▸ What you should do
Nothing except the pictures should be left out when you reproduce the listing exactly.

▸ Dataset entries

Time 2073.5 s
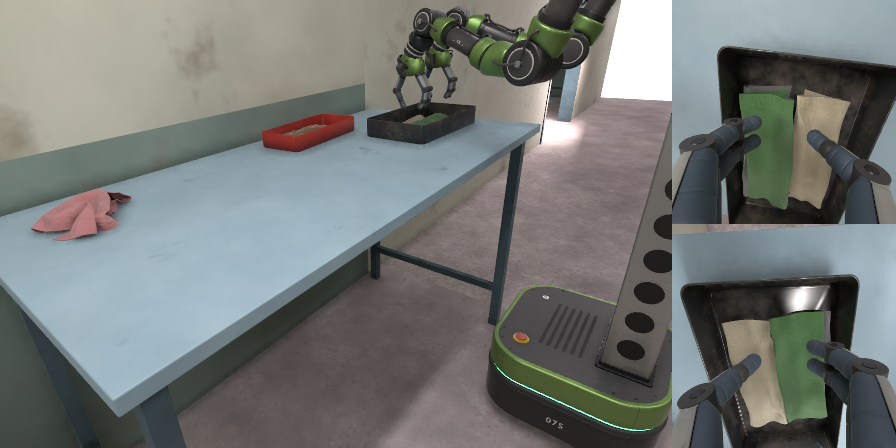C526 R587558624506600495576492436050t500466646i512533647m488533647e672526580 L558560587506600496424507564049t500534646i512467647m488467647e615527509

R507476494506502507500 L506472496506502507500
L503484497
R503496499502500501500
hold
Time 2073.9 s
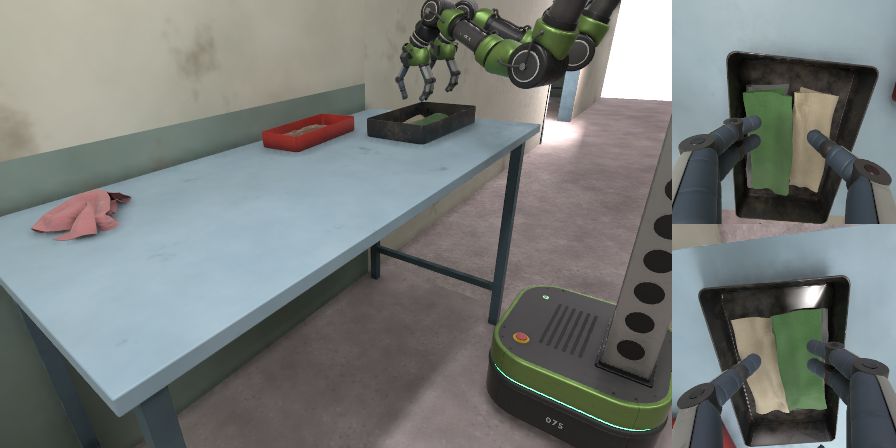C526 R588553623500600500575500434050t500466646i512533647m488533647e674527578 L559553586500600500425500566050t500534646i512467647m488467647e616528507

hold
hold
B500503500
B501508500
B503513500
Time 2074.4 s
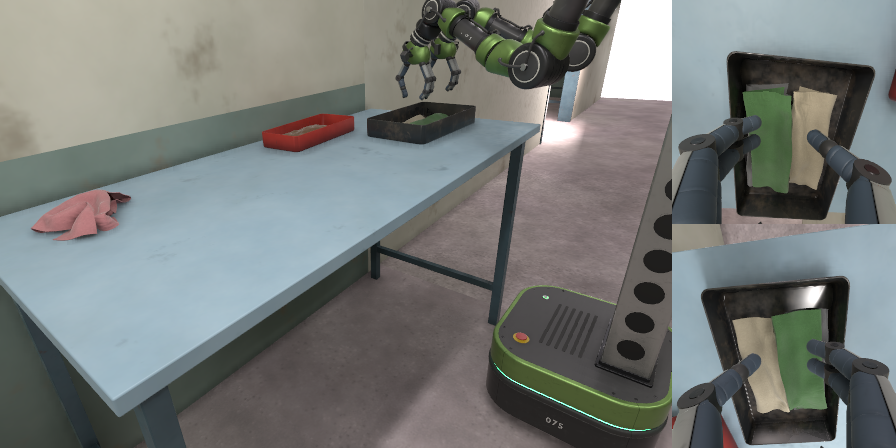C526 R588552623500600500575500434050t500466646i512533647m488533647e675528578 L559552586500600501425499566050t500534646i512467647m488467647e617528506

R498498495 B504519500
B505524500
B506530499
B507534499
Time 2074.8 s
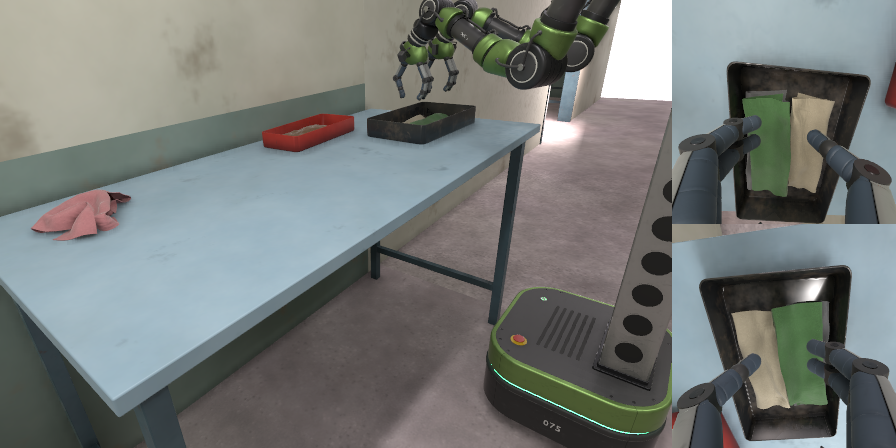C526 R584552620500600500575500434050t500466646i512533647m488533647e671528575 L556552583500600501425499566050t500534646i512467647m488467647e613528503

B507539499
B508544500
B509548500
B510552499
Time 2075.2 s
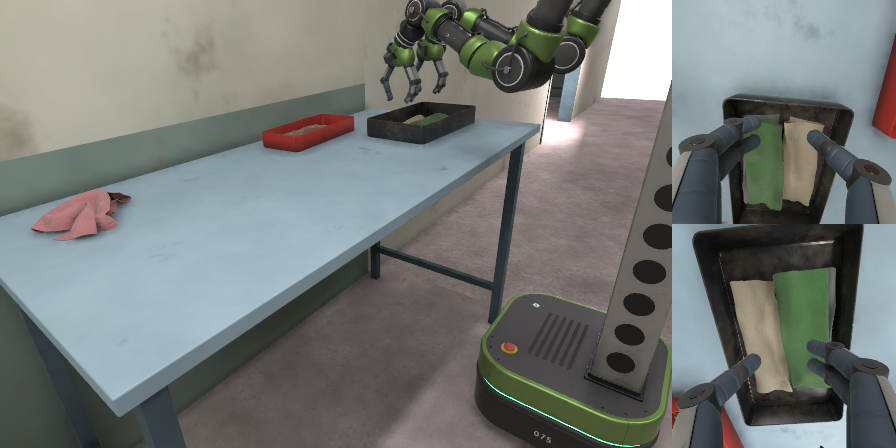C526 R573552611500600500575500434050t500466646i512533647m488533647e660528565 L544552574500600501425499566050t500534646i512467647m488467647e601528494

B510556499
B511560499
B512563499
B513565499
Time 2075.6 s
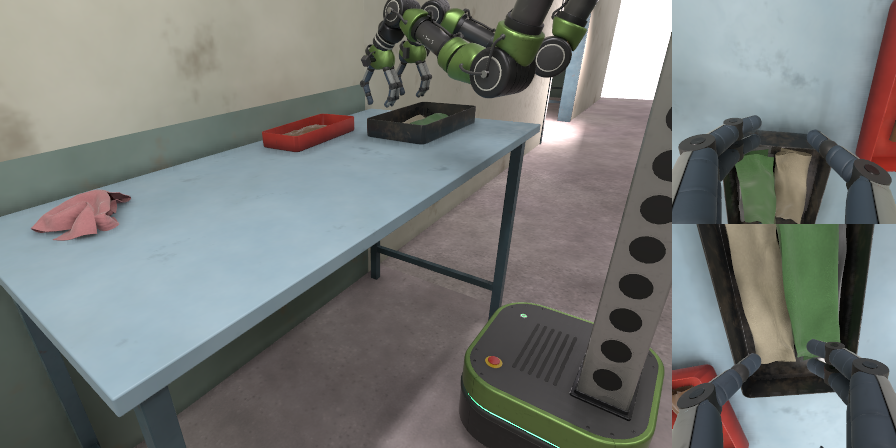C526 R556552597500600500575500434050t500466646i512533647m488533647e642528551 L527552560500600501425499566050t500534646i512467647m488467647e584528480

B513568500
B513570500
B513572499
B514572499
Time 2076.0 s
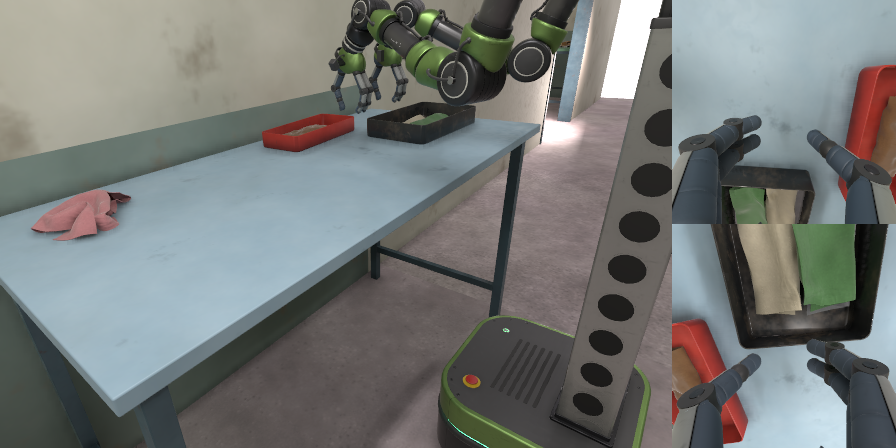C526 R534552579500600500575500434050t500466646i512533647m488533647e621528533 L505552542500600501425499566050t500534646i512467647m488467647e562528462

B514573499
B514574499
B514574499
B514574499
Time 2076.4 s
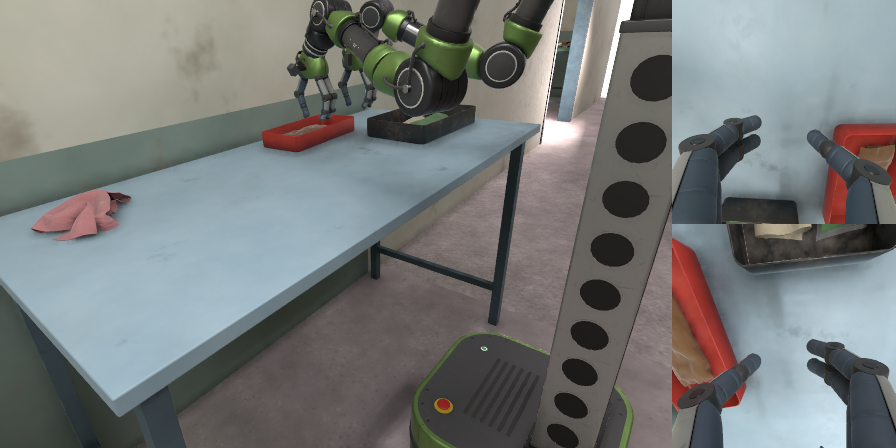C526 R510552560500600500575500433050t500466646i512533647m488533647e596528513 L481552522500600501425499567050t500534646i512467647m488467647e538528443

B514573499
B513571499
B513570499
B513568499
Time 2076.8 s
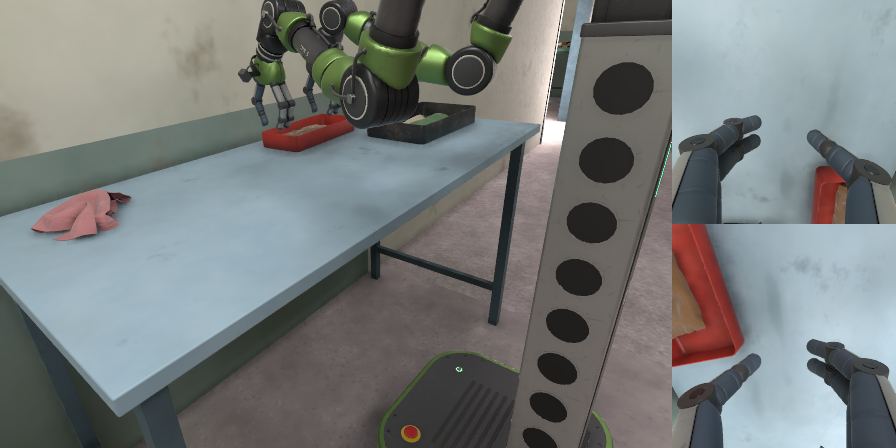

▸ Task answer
Time 2073.5 s
C526 R587558624506600495576492436050t500466646i512533647m488533647e672526580 L558560587506600496424507564049t500534646i512467647m488467647e615527509

R507476494506502507500 L506472496506502507500
L503484497
R503496499502500501500
hold
Time 2073.9 s
C526 R588553623500600500575500434050t500466646i512533647m488533647e674527578 L559553586500600500425500566050t500534646i512467647m488467647e616528507

hold
hold
B500503500
B501508500
B503513500
Time 2074.4 s
C526 R588552623500600500575500434050t500466646i512533647m488533647e675528578 L559552586500600501425499566050t500534646i512467647m488467647e617528506

R498498495 B504519500
B505524500
B506530499
B507534499
Time 2074.8 s
C526 R584552620500600500575500434050t500466646i512533647m488533647e671528575 L556552583500600501425499566050t500534646i512467647m488467647e613528503

B507539499
B508544500
B509548500
B510552499
Time 2075.2 s
C526 R573552611500600500575500434050t500466646i512533647m488533647e660528565 L544552574500600501425499566050t500534646i512467647m488467647e601528494

B510556499
B511560499
B512563499
B513565499
Time 2075.6 s
C526 R556552597500600500575500434050t500466646i512533647m488533647e642528551 L527552560500600501425499566050t500534646i512467647m488467647e584528480

B513568500
B513570500
B513572499
B514572499
Time 2076.0 s
C526 R534552579500600500575500434050t500466646i512533647m488533647e621528533 L505552542500600501425499566050t500534646i512467647m488467647e562528462

B514573499
B514574499
B514574499
B514574499
Time 2076.4 s
C526 R510552560500600500575500433050t500466646i512533647m488533647e596528513 L481552522500600501425499567050t500534646i512467647m488467647e538528443

B514573499
B513571499
B513570499
B513568499
Time 2076.8 s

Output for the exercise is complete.